The process of preparing Form 2553 can be a demanding task. In the instructions for Form 2553 it is stated that the IRS estimates that companies who file Form 2553 will need to spend around 10 hours in record-keeping and two-and-a-half hours studying the Form or the law, and around four hours in preparing and submitting this form back to IRS.
Once you’ve decided that you’re eligible to file an S-corp, and that you have enough time to file your paperwork prior to the deadline (or provide a reasonable explanation for the reason why you’re not filing on time) then it’s just a matter of filling in and submitting the form with the IRS.
Complete Your Form 2553
Form 2553 consists of four sections each one dealing with specific kinds of information. Let’s take a look.
Similar to all forms, the initial part is the place to fill in the most basic information regarding the company like the name, address and the Employer Identification number (EIN). Additionally, you must supply an IRS with the effective date of Election and an inventory of the shareholders and shares they hold as well as signatures from an officer from the corporate office and all shareholders.
Part II is designed for people who selected box “2” or “4” in Part I, item F to indicate an fiscal year or a 52-to 53-week tax period that doesn’t end in December. If you’re required by law to fill out this section, you should talk to an accountant, as it’s quite complex.

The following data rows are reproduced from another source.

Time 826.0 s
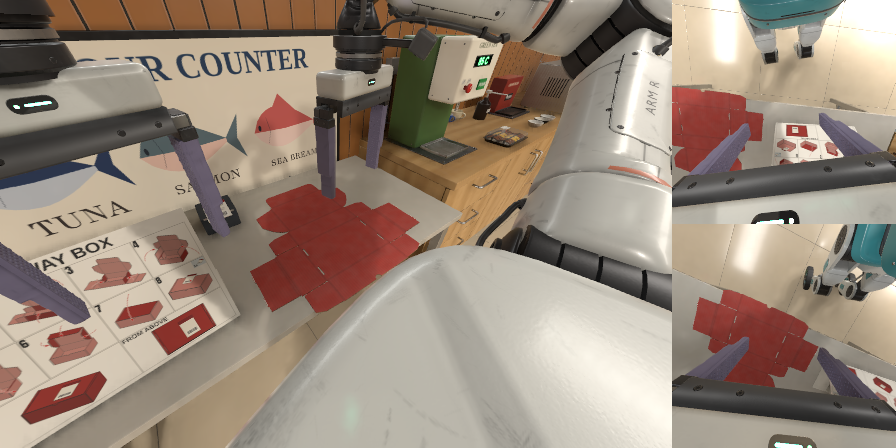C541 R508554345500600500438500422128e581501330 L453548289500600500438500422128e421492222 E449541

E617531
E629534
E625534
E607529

Part 3 of the Form 2553 is specifically designed for Qualified Subchapter S Trusts (QSST). If you’re required to fill out Part III make sure to remember that you must submit the selection in Part I, since the Part III of the Form 2553 is not able to be filed on its own.

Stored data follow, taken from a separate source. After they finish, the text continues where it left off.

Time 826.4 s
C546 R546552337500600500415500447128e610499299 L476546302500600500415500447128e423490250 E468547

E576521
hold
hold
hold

The Part IV section of the Form 2253 applies to businesses in which “the corporate classification election was intended to take effect on the same day the late S-corporation election was to become applicable.”
Submitting Your Form 2553
Once you’ve completed Form 2553 after which you have to submit it at one of two places according to the location you filed it to.
People who file the form in Connecticut, Delaware, District of Columbia, Georgia, Illinois, Indiana, Kentucky, Maine, Maryland, Massachusetts, Michigan, New Hampshire, New Jersey, New York, North Carolina, Ohio, Pennsylvania, Rhode Island, South Carolina, Tennessee, Vermont, Virginia, West Virginia or Wisconsin can send the form in the direction of IRS. IRS in the Department of Treasury office in Kansas City, Missouri.
The people who file for Alabama, Alaska, Arizona, Arkansas, California, Colorado, Florida, Hawaii, Idaho, Iowa, Kansas, Louisiana, Minnesota, Mississippi, Missouri, Montana, Nebraska, Nevada, New Mexico, North Dakota, Oklahoma, Oregon, South Dakota, Texas, Utah, Washington or Wyoming can send their applications for their local IRS in the Department of Treasury in Ogden, Utah.